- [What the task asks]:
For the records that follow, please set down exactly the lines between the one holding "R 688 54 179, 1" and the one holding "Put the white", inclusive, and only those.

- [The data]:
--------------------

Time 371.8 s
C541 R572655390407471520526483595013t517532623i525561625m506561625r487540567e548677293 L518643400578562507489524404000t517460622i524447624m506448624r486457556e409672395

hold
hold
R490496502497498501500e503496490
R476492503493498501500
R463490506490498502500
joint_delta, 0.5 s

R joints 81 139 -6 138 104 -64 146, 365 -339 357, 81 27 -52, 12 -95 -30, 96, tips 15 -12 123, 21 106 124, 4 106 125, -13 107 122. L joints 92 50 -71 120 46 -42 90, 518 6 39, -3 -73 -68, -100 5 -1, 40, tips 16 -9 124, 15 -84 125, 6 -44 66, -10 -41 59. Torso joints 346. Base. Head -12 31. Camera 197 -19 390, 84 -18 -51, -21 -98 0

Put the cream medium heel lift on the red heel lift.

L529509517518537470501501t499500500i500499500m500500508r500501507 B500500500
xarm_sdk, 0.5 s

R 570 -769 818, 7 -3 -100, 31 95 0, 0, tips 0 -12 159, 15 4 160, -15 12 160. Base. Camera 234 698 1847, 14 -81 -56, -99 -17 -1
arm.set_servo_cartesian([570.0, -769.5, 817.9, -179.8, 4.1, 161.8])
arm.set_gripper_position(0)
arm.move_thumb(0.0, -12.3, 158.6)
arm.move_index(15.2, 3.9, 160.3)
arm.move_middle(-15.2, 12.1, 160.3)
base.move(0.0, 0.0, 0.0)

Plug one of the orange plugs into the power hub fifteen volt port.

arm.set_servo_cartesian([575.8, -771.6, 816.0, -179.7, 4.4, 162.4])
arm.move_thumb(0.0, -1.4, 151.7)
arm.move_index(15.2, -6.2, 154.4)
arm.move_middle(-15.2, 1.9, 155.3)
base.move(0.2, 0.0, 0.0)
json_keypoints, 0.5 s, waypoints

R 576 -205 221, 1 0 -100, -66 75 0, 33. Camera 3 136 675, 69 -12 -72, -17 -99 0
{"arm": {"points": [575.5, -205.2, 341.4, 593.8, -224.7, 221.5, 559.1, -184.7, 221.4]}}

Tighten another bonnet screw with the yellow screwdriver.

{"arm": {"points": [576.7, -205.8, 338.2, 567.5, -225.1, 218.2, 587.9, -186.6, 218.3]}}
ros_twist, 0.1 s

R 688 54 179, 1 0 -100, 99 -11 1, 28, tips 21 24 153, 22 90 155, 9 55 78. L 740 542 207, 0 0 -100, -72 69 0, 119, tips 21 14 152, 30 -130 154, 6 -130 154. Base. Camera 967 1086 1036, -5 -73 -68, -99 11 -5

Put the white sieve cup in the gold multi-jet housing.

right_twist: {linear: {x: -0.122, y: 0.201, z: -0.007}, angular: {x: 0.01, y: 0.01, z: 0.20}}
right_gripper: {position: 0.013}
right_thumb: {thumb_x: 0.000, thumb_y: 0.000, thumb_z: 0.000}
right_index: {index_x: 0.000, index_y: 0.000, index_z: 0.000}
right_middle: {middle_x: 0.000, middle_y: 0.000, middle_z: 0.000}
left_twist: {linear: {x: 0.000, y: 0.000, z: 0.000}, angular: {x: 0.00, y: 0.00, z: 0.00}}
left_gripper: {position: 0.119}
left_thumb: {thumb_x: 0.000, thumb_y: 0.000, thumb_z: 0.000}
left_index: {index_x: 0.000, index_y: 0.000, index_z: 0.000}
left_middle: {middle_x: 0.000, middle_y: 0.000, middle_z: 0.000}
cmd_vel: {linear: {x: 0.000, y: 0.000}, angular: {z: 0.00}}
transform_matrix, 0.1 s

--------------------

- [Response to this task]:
R 688 54 179, 1 0 -100, 99 -11 1, 28, tips 21 24 153, 22 90 155, 9 55 78. L 740 542 207, 0 0 -100, -72 69 0, 119, tips 21 14 152, 30 -130 154, 6 -130 154. Base. Camera 967 1086 1036, -5 -73 -68, -99 11 -5

Put the white sieve cup in the gold multi-jet housing.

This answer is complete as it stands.